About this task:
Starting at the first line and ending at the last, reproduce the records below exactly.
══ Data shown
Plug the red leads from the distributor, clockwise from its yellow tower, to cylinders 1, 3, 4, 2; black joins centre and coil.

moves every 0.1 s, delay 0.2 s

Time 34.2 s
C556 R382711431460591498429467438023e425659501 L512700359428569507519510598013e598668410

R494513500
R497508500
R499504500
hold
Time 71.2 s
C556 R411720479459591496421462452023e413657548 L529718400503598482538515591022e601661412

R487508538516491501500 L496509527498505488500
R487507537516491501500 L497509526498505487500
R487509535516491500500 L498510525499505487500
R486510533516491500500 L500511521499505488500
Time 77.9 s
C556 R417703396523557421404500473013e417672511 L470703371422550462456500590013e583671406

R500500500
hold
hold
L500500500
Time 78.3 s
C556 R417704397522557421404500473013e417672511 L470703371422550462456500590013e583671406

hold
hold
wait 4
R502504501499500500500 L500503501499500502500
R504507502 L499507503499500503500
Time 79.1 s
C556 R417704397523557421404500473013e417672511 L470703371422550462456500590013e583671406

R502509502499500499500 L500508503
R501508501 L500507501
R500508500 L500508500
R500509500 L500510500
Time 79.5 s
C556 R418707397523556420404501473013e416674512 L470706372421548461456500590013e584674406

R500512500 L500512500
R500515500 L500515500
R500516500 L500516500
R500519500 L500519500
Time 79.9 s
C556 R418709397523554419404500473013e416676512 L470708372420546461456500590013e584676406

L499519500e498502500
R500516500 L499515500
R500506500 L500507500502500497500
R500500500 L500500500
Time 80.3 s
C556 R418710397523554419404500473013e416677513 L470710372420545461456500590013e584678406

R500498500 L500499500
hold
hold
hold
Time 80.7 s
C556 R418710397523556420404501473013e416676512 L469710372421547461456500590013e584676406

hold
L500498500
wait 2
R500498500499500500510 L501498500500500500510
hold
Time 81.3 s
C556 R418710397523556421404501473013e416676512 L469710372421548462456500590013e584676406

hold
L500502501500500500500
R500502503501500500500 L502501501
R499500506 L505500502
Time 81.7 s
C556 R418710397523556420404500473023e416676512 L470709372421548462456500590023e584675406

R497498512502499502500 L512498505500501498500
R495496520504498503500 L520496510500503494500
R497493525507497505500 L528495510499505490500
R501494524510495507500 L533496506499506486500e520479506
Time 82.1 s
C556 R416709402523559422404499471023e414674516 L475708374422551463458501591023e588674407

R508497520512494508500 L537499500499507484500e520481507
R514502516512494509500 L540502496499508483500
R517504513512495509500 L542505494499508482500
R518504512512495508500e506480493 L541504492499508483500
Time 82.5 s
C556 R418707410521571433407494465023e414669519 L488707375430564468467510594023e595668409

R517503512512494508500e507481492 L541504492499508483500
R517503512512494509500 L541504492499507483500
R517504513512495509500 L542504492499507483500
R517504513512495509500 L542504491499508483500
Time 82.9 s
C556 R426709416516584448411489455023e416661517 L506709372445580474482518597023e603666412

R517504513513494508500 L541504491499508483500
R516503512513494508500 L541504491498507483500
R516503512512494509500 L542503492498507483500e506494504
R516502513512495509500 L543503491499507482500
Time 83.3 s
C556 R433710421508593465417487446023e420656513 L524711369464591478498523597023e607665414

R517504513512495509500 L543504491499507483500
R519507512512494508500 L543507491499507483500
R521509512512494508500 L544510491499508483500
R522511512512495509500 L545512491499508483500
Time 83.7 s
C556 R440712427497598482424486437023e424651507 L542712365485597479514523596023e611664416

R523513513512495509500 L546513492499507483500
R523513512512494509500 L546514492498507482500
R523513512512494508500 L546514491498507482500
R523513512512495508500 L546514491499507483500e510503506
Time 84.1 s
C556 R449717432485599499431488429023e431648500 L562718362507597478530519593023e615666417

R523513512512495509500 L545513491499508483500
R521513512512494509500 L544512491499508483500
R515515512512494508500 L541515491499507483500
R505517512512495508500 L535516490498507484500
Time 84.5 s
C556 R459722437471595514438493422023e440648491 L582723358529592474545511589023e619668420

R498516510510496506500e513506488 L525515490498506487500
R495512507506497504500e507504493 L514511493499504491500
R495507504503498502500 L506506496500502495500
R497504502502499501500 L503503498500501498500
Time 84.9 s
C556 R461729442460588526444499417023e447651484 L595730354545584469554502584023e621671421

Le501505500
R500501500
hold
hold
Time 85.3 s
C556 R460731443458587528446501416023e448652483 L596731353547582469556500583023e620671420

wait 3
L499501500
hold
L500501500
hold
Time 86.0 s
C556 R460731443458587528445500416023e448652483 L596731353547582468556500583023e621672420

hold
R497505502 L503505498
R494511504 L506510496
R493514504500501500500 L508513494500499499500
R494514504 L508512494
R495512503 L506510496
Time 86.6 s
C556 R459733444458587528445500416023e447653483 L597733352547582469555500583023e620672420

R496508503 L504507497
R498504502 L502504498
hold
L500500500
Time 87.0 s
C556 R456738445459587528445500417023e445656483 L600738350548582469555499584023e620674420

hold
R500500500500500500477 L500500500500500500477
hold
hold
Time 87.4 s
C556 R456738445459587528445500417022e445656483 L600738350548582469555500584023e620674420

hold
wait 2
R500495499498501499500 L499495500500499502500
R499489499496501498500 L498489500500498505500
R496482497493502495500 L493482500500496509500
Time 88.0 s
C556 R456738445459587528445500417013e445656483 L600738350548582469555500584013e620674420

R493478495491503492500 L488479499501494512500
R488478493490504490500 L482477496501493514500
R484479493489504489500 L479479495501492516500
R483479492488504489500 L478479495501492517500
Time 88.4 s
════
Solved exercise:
Plug the red leads from the distributor, clockwise from its yellow tower, to cylinders 1, 3, 4, 2; black joins centre and coil.

moves every 0.1 s, delay 0.2 s

Time 34.2 s
C556 R382711431460591498429467438023e425659501 L512700359428569507519510598013e598668410

R494513500
R497508500
R499504500
hold
Time 71.2 s
C556 R411720479459591496421462452023e413657548 L529718400503598482538515591022e601661412

R487508538516491501500 L496509527498505488500
R487507537516491501500 L497509526498505487500
R487509535516491500500 L498510525499505487500
R486510533516491500500 L500511521499505488500
Time 77.9 s
C556 R417703396523557421404500473013e417672511 L470703371422550462456500590013e583671406

R500500500
hold
hold
L500500500
Time 78.3 s
C556 R417704397522557421404500473013e417672511 L470703371422550462456500590013e583671406

hold
hold
wait 4
R502504501499500500500 L500503501499500502500
R504507502 L499507503499500503500
Time 79.1 s
C556 R417704397523557421404500473013e417672511 L470703371422550462456500590013e583671406

R502509502499500499500 L500508503
R501508501 L500507501
R500508500 L500508500
R500509500 L500510500
Time 79.5 s
C556 R418707397523556420404501473013e416674512 L470706372421548461456500590013e584674406

R500512500 L500512500
R500515500 L500515500
R500516500 L500516500
R500519500 L500519500
Time 79.9 s
C556 R418709397523554419404500473013e416676512 L470708372420546461456500590013e584676406

L499519500e498502500
R500516500 L499515500
R500506500 L500507500502500497500
R500500500 L500500500
Time 80.3 s
C556 R418710397523554419404500473013e416677513 L470710372420545461456500590013e584678406

R500498500 L500499500
hold
hold
hold
Time 80.7 s
C556 R418710397523556420404501473013e416676512 L469710372421547461456500590013e584676406

hold
L500498500
wait 2
R500498500499500500510 L501498500500500500510
hold
Time 81.3 s
C556 R418710397523556421404501473013e416676512 L469710372421548462456500590013e584676406

hold
L500502501500500500500
R500502503501500500500 L502501501
R499500506 L505500502
Time 81.7 s
C556 R418710397523556420404500473023e416676512 L470709372421548462456500590023e584675406

R497498512502499502500 L512498505500501498500
R495496520504498503500 L520496510500503494500
R497493525507497505500 L528495510499505490500
R501494524510495507500 L533496506499506486500e520479506
Time 82.1 s
C556 R416709402523559422404499471023e414674516 L475708374422551463458501591023e588674407

R508497520512494508500 L537499500499507484500e520481507
R514502516512494509500 L540502496499508483500
R517504513512495509500 L542505494499508482500
R518504512512495508500e506480493 L541504492499508483500
Time 82.5 s
C556 R418707410521571433407494465023e414669519 L488707375430564468467510594023e595668409

R517503512512494508500e507481492 L541504492499508483500
R517503512512494509500 L541504492499507483500
R517504513512495509500 L542504492499507483500
R517504513512495509500 L542504491499508483500
Time 82.9 s
C556 R426709416516584448411489455023e416661517 L506709372445580474482518597023e603666412

R517504513513494508500 L541504491499508483500
R516503512513494508500 L541504491498507483500
R516503512512494509500 L542503492498507483500e506494504
R516502513512495509500 L543503491499507482500
Time 83.3 s
C556 R433710421508593465417487446023e420656513 L524711369464591478498523597023e607665414

R517504513512495509500 L543504491499507483500
R519507512512494508500 L543507491499507483500
R521509512512494508500 L544510491499508483500
R522511512512495509500 L545512491499508483500
Time 83.7 s
C556 R440712427497598482424486437023e424651507 L542712365485597479514523596023e611664416

R523513513512495509500 L546513492499507483500
R523513512512494509500 L546514492498507482500
R523513512512494508500 L546514491498507482500
R523513512512495508500 L546514491499507483500e510503506
Time 84.1 s
C556 R449717432485599499431488429023e431648500 L562718362507597478530519593023e615666417

R523513512512495509500 L545513491499508483500
R521513512512494509500 L544512491499508483500
R515515512512494508500 L541515491499507483500
R505517512512495508500 L535516490498507484500
Time 84.5 s
C556 R459722437471595514438493422023e440648491 L582723358529592474545511589023e619668420

R498516510510496506500e513506488 L525515490498506487500
R495512507506497504500e507504493 L514511493499504491500
R495507504503498502500 L506506496500502495500
R497504502502499501500 L503503498500501498500
Time 84.9 s
C556 R461729442460588526444499417023e447651484 L595730354545584469554502584023e621671421

Le501505500
R500501500
hold
hold
Time 85.3 s
C556 R460731443458587528446501416023e448652483 L596731353547582469556500583023e620671420

wait 3
L499501500
hold
L500501500
hold
Time 86.0 s
C556 R460731443458587528445500416023e448652483 L596731353547582468556500583023e621672420

hold
R497505502 L503505498
R494511504 L506510496
R493514504500501500500 L508513494500499499500
R494514504 L508512494
R495512503 L506510496
Time 86.6 s
C556 R459733444458587528445500416023e447653483 L597733352547582469555500583023e620672420

R496508503 L504507497
R498504502 L502504498
hold
L500500500
Time 87.0 s
C556 R456738445459587528445500417023e445656483 L600738350548582469555499584023e620674420

hold
R500500500500500500477 L500500500500500500477
hold
hold
Time 87.4 s
C556 R456738445459587528445500417022e445656483 L600738350548582469555500584023e620674420

hold
wait 2
R500495499498501499500 L499495500500499502500
R499489499496501498500 L498489500500498505500
R496482497493502495500 L493482500500496509500
Time 88.0 s
C556 R456738445459587528445500417013e445656483 L600738350548582469555500584013e620674420

R493478495491503492500 L488479499501494512500
R488478493490504490500 L482477496501493514500
R484479493489504489500 L479479495501492516500
R483479492488504489500 L478479495501492517500
Time 88.4 s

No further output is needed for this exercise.